Sum of the generalized convolution product of two signals

Question

I am trying to prove this property, which states that the sum of the generalized convolution of two product, $$\sum_{n=1}^N (f*g)(n)=\sqrt{N}\hat{f}(0)\hat{g}(0)$$ The property is found on the article "Vertex-frequency analysis on graphs". I tried proving by definition, where $$\sum_{n=1}^N (f*g)(n)=\sum_{n=1}^N \sum_{\ell=0}^{N-1}\hat{f}(\lambda_\ell)\hat{g}(\lambda_\ell)\chi_\ell(n)$$. I also converted the inner summation by getting the fourier transform of it, so I have now $$\sum_{n=1}^N (f*g)(n)=\sum_{n=1}^N f(n)g(n)$$ After this, I don't know how to proceed. I just know that $\sqrt{N}$ has something to do with the eigenvalues. Any ideas?

Answer 1

I get it now, I realized the process I did above was wrong. Here's my answer to the problem. $$\sum_{n=1}^N (f*g)(n)=\sum_{n=1}^N\sum_{\ell=0}^{N-1}\hat{f}(\lambda_\ell)\hat{g}(\lambda_\ell)\chi_\ell (n)$$ After that we multiply $\frac{1}{\sqrt{N}}$ to both sides.
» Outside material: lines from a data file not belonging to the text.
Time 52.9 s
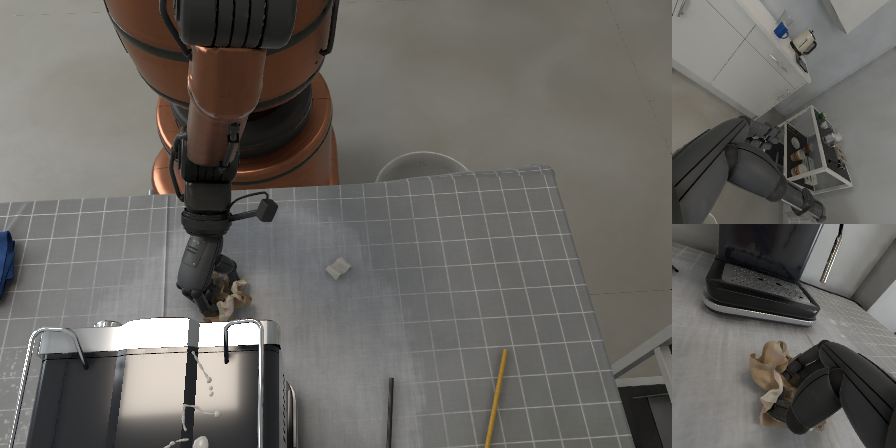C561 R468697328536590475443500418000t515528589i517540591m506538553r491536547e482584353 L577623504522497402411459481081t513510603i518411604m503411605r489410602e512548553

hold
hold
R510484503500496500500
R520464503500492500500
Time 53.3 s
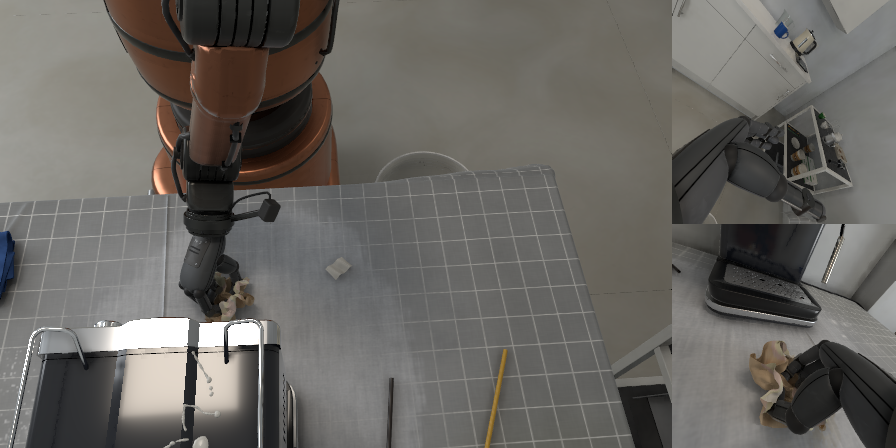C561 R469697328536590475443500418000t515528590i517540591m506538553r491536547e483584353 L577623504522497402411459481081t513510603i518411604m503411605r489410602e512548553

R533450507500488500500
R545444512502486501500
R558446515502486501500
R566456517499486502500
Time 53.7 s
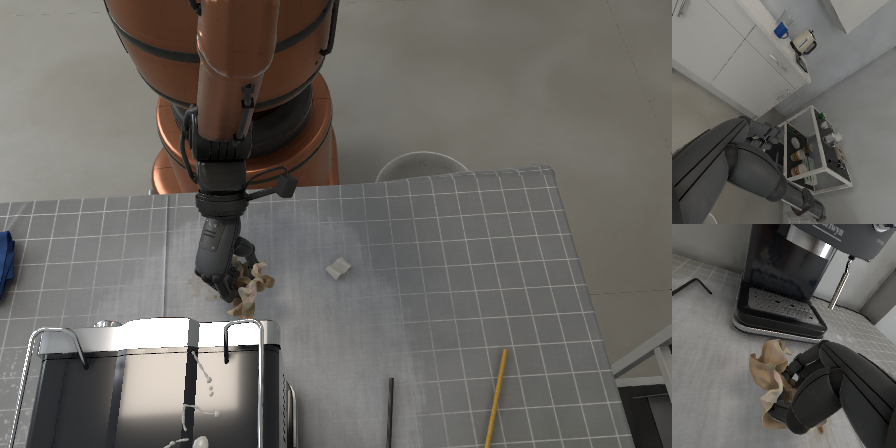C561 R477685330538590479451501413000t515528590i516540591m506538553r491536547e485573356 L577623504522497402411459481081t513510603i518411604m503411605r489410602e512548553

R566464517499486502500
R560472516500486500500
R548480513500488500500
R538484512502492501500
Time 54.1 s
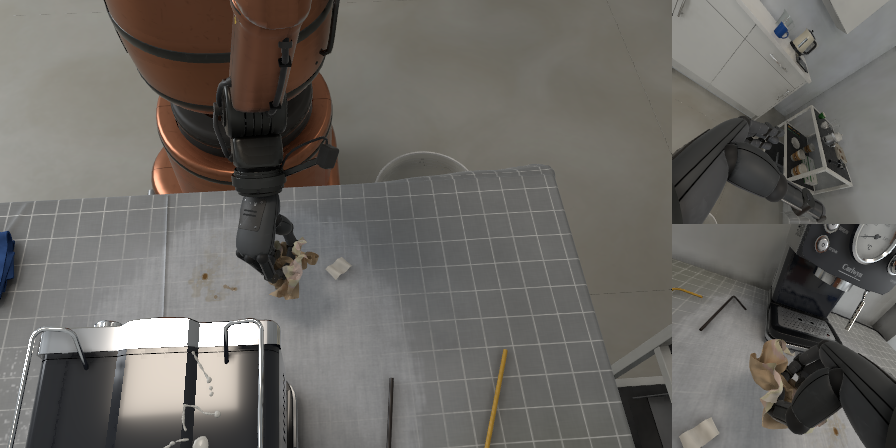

We now have $$\frac{1}{\sqrt{N}}\sum_{n=1}^N (f*g)(n)=\frac{1}{\sqrt{N}}\sum_{n=1}^N\sum_{\ell=0}^{N-1}\hat{f}(\lambda_\ell)\hat{g}(\lambda_\ell)\chi_\ell (n)$$ $$=\frac{1}{\sqrt{N}}\sum_{\ell=0}^N\sum_{n=1}^{N-1}\hat{f}(\lambda_\ell)\hat{g}(\lambda_\ell)\chi_\ell (n)$$ $$=\frac{1}{\sqrt{N}}\sum_{\ell=1}^{N-1}\hat{f}(\lambda_\ell)\hat{g}(\lambda_\ell)\sum_{n=1}^{N}\chi_\ell (n)$$ Since given from the article that $\chi_0=\frac{1}{\sqrt{N}}$, we have now, $$=\sum_{\ell=0}^{N-1}\hat{f}(\lambda_\ell)\hat{g}(\lambda_\ell)\sum_{n=1}^{N}\chi_0\chi_\ell (n)$$ The inner summation defines a orthonormal basis, that is, the dot product is equal to 0 if $0\neq\ell$ otherwise 1; and given than $\lambda_0=0$. Hence we have, $$\frac{1}{\sqrt{N}}\sum_{n=1}^N (f*g)(n)=\hat{f}(0)\hat{g}(0)$$. Finally, simplifying we get the equation: $$\sum_{n=1}^N (f*g)(n)=\sqrt{N}\hat{f}(0)\hat{g}(0)$$